Abstract
A patient with post-pneumonia empyema complicated by type-2 respiratory failure required mechanical ventilation as part of his therapy. A pneumothorax was noted on his chest radiograph. This was treated with an intercostal chest drain (ICD). Unfortunately, he was still hypoxic, his subcutaneous emphysema was worsening and the ICD was bubbling. A computed tomography (CT) scan of chest demonstrated that the ICD has penetrated the right upper lobe parenchyma. A new ICD was inserted and the previous one was removed. Although both hypoxia and subcutaneous emphysema improved, the patient chronically remained on mechanical ventilation.
Highlights
Tube thoracostomy is a common procedure to drain fluids and/or air from the pleural space via an intercostal chest drain (ICD)
Under aseptic technique and blunt dissection a large bore ICD was inserted anterolaterally into the right chest preceded by the introduction of index finger and sweeping manoeuvre explained by the British Thoracic Society (BTS) guidelines [1]

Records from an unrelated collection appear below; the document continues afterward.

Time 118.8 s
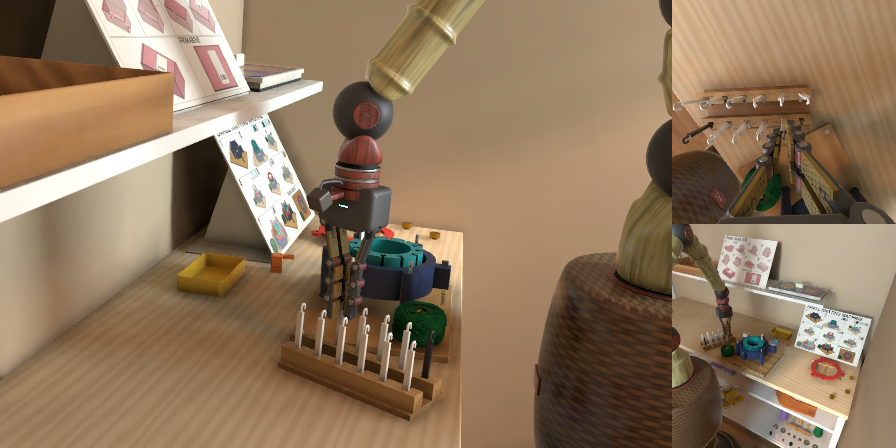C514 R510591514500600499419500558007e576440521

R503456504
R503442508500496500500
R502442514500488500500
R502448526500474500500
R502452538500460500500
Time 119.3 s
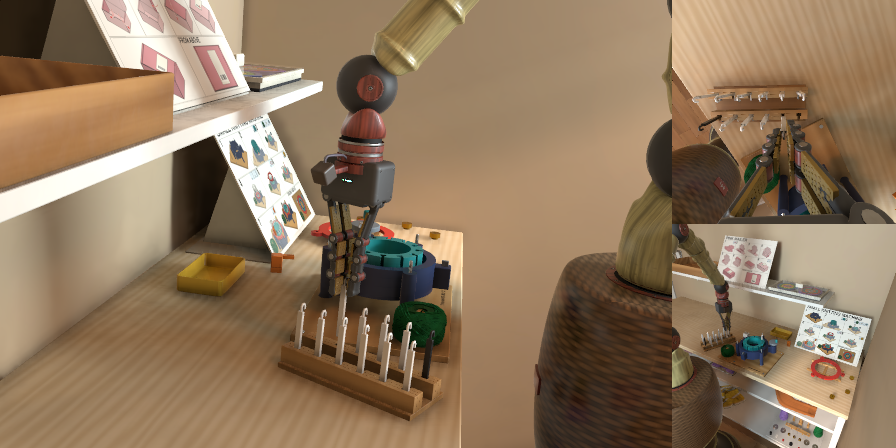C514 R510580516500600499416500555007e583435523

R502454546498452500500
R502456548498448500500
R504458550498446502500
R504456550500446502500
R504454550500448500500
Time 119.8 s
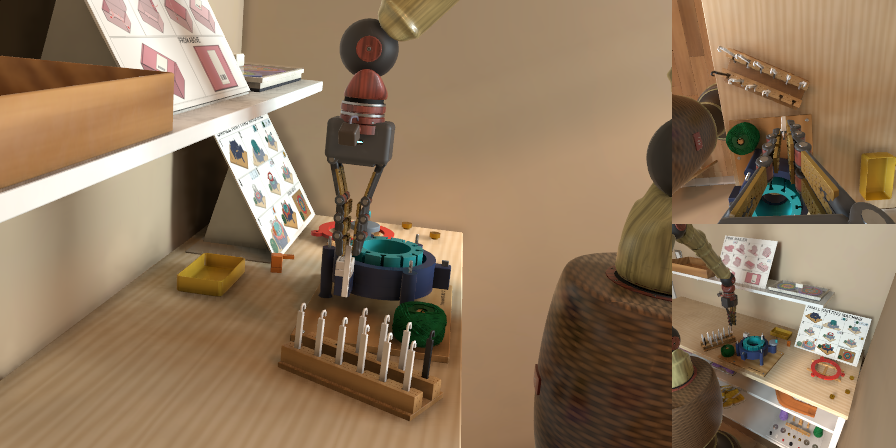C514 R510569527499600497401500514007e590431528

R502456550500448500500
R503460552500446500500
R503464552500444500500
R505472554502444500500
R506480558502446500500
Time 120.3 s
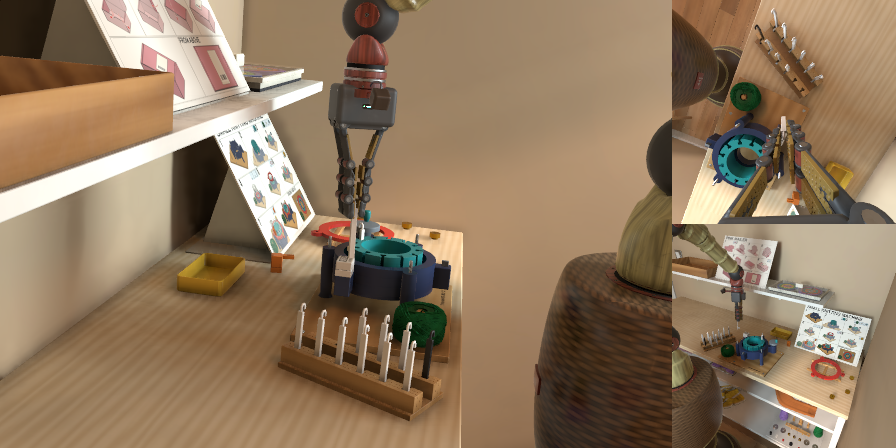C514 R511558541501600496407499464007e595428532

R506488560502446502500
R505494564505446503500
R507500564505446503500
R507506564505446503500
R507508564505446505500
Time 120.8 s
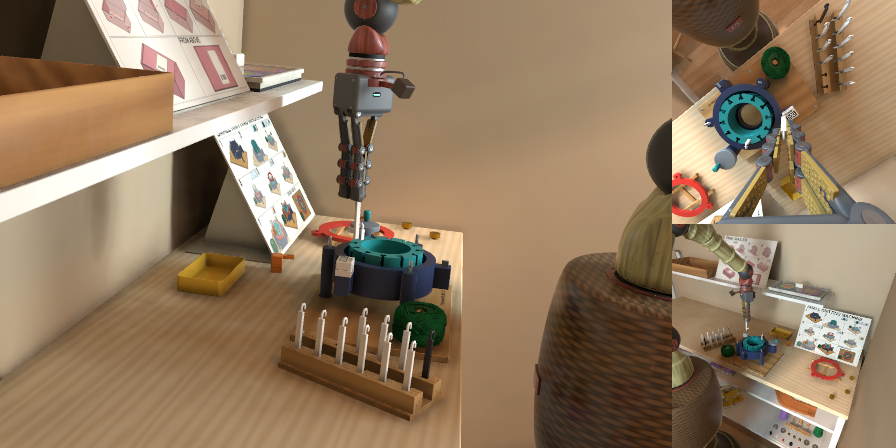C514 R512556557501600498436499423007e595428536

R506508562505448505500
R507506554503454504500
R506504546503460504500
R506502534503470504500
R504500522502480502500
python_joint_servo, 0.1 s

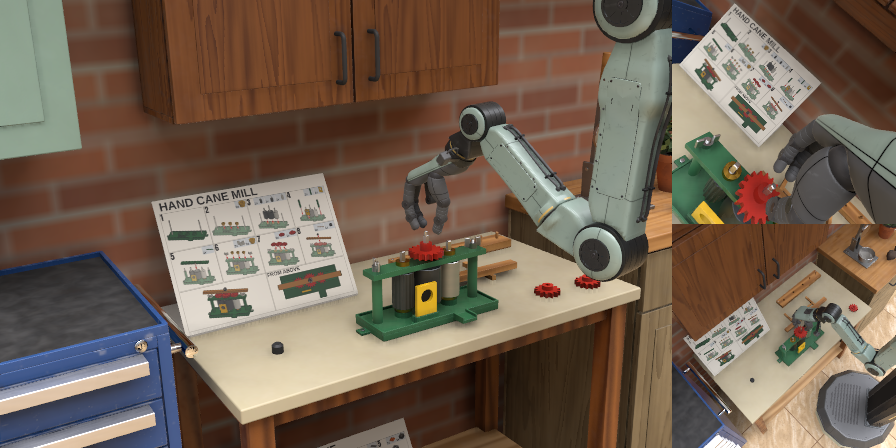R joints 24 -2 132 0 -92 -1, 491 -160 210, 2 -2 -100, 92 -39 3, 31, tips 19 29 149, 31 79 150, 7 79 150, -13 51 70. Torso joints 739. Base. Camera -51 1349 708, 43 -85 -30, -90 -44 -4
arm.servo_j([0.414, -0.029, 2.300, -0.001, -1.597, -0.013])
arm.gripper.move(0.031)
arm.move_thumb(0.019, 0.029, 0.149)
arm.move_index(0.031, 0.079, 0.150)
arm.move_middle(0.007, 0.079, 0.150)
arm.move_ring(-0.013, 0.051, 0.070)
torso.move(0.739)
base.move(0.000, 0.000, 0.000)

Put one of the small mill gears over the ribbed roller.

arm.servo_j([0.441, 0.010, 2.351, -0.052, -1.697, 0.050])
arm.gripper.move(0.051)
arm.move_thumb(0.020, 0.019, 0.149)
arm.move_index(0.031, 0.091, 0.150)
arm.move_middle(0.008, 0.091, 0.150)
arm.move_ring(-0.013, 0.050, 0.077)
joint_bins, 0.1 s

A computed tomography (CT) scan of chest demonstrated that the ICD has penetrated the right upper lobe parenchyma (Figure 1)
Summary
Tube thoracostomy is a common procedure to drain fluids and/or air from the pleural space via an ICD. The British Thoracic Society (BTS) has published a guideline [1] for ICD insertion which in many institutions has been deployed as a standard approach to tube thoracostomy in both practice and training programs. Harris et al [4] conducted a national survey among chest physicians in the UK recording their experiences regarding complications and serious harms following ICD insertion.